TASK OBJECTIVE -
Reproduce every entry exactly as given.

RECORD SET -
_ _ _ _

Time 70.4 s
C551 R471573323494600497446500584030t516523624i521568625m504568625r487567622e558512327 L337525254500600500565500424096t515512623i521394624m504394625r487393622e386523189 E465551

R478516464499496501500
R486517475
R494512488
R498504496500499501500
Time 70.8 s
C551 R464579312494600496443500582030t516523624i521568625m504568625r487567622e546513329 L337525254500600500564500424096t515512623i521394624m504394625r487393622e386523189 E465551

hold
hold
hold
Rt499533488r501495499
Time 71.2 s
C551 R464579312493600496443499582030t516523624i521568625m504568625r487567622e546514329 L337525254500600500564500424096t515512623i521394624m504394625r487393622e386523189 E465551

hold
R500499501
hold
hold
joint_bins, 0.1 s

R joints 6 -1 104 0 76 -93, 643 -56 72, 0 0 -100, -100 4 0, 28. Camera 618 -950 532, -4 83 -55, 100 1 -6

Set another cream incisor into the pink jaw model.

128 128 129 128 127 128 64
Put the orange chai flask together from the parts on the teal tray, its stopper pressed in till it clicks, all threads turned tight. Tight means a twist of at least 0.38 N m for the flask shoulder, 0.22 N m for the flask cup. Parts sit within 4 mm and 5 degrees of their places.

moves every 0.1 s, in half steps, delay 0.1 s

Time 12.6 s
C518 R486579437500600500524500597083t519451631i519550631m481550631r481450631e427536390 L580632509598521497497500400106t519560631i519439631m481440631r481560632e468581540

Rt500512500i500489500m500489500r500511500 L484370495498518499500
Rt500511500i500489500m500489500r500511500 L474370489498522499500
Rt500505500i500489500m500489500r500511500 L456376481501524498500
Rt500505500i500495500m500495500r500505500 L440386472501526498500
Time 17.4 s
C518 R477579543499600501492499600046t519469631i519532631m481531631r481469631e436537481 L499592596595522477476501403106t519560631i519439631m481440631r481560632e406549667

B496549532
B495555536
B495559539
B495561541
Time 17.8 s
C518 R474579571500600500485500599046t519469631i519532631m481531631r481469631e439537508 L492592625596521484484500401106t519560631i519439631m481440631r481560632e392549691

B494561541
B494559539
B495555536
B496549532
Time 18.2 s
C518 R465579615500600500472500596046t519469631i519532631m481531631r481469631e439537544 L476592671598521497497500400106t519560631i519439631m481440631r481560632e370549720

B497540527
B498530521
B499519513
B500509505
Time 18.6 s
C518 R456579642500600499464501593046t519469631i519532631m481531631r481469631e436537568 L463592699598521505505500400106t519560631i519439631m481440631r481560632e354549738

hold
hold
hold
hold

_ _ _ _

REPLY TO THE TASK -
Time 70.4 s
C551 R471573323494600497446500584030t516523624i521568625m504568625r487567622e558512327 L337525254500600500565500424096t515512623i521394624m504394625r487393622e386523189 E465551

R478516464499496501500
R486517475
R494512488
R498504496500499501500
Time 70.8 s
C551 R464579312494600496443500582030t516523624i521568625m504568625r487567622e546513329 L337525254500600500564500424096t515512623i521394624m504394625r487393622e386523189 E465551

hold
hold
hold
Rt499533488r501495499
Time 71.2 s
C551 R464579312493600496443499582030t516523624i521568625m504568625r487567622e546514329 L337525254500600500564500424096t515512623i521394624m504394625r487393622e386523189 E465551

hold
R500499501
hold
hold
joint_bins, 0.1 s

R joints 6 -1 104 0 76 -93, 643 -56 72, 0 0 -100, -100 4 0, 28. Camera 618 -950 532, -4 83 -55, 100 1 -6

Set another cream incisor into the pink jaw model.

128 128 129 128 127 128 64
Put the orange chai flask together from the parts on the teal tray, its stopper pressed in till it clicks, all threads turned tight. Tight means a twist of at least 0.38 N m for the flask shoulder, 0.22 N m for the flask cup. Parts sit within 4 mm and 5 degrees of their places.

moves every 0.1 s, in half steps, delay 0.1 s

Time 12.6 s
C518 R486579437500600500524500597083t519451631i519550631m481550631r481450631e427536390 L580632509598521497497500400106t519560631i519439631m481440631r481560632e468581540

Rt500512500i500489500m500489500r500511500 L484370495498518499500
Rt500511500i500489500m500489500r500511500 L474370489498522499500
Rt500505500i500489500m500489500r500511500 L456376481501524498500
Rt500505500i500495500m500495500r500505500 L440386472501526498500
Time 17.4 s
C518 R477579543499600501492499600046t519469631i519532631m481531631r481469631e436537481 L499592596595522477476501403106t519560631i519439631m481440631r481560632e406549667

B496549532
B495555536
B495559539
B495561541
Time 17.8 s
C518 R474579571500600500485500599046t519469631i519532631m481531631r481469631e439537508 L492592625596521484484500401106t519560631i519439631m481440631r481560632e392549691

B494561541
B494559539
B495555536
B496549532
Time 18.2 s
C518 R465579615500600500472500596046t519469631i519532631m481531631r481469631e439537544 L476592671598521497497500400106t519560631i519439631m481440631r481560632e370549720

B497540527
B498530521
B499519513
B500509505
Time 18.6 s
C518 R456579642500600499464501593046t519469631i519532631m481531631r481469631e436537568 L463592699598521505505500400106t519560631i519439631m481440631r481560632e354549738

hold
hold
hold
hold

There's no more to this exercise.